Here we’ve shown that the effect of both the intercept and the gender slope on item simultaneously affect our predicted value. This results in the two lines for predicted values across the items not being parallel. While we can see this by looking at the results of the summary of the model object, using `fastdisp`

in the `merTools`

package for larger models, it is not intuitive what that effect looks like across different scenarios. `merTools`

has given us the machinery to investigate this.

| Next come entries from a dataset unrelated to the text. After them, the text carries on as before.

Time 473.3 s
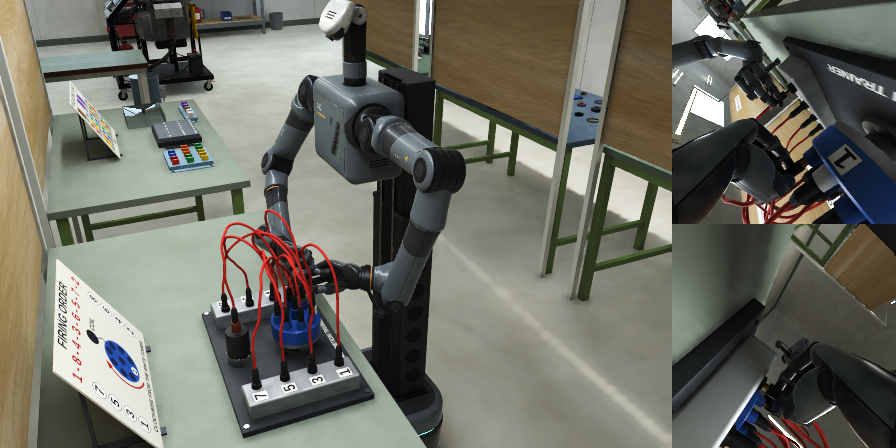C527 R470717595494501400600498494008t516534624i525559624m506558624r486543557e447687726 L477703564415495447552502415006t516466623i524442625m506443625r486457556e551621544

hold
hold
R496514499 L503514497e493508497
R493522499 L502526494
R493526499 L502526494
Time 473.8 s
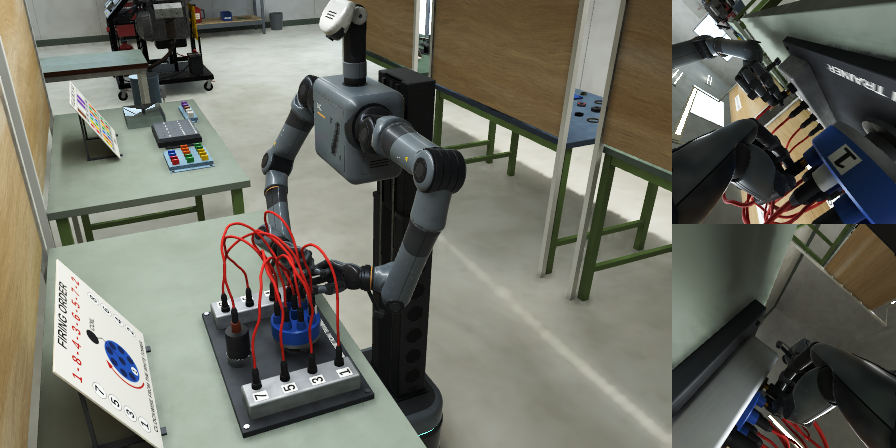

The above examples make use of simulation to show the model behavior after changing some values in a dataset. However, until now, we’ve focused on using point estimates to represent these changes. The use of predicted point estimates without incorporating any uncertainty can lead to overconfidence in the precision of the model.

In the `predictInterval`

function, discussed in more detail in another package vignette, we provide a way to incorporate three out of the four types of uncertainty inherent in a model. These are:

- Overall model uncertainty
- Uncertainty in fixed effect values
- Uncertainty in random effect values
- Uncertainty in the distribution of the random effects

1-3 are incorporated in the results of `predictInterval`

, while capturing 4 would require making use of the `bootMer`

function – options discussed in greater detail elsewhere. The main advantage of `predictInterval`

is that it is fast. By leveraging the power of the `arm::sim()`

function, we are able to generate prediction intervals for individual observations from very large models very quickly. And, it works a lot like `predict`

:

```
exampPreds <- predictInterval(m2, newdata = tempdf,
type = "probability", level = 0.8)
tempdf <- cbind(tempdf, exampPreds)
ggplot(tempdf, aes(x = item, y = fit, ymin = lwr, ymax = upr,
group = Gender)) +
geom_ribbon(aes(fill = Gender), alpha = I(0.2), color = I("black"))+
theme_bw() + ylim(c(0, 1)) +
theme(axis.text.x = element_text(angle = 20),
legend.position = "bottom")+ labs(x = "Item", y = "Probability")
```

Here we can see there is barely any gender difference in terms of area of potential prediction intervals. However, by default, this approach includes the residual variance of the model. If we instead focus just on the uncertainty of the random and fixed effects, we get:

```
exampPreds <- predictInterval(m2, newdata = tempdf,
type = "probability",
include.resid.var = FALSE, level = 0.8)
tempdf <- cbind(tempdf[, 1:8], exampPreds)
ggplot(tempdf, aes(x = item, y = fit, ymin = lwr, ymax = upr,
group = Gender)) +
geom_ribbon(aes(fill = Gender), alpha = I(0.2), color = I("black"))+
geom_line(aes(color = Gender)) +
theme_bw() + ylim(c(0, 1)) +
theme(axis.text.x = element_text(angle = 20),
legend.position = "bottom") + labs(x = "Item", y = "Probability")
```

Here, more difference emerges, but we see that the differences are not very precise.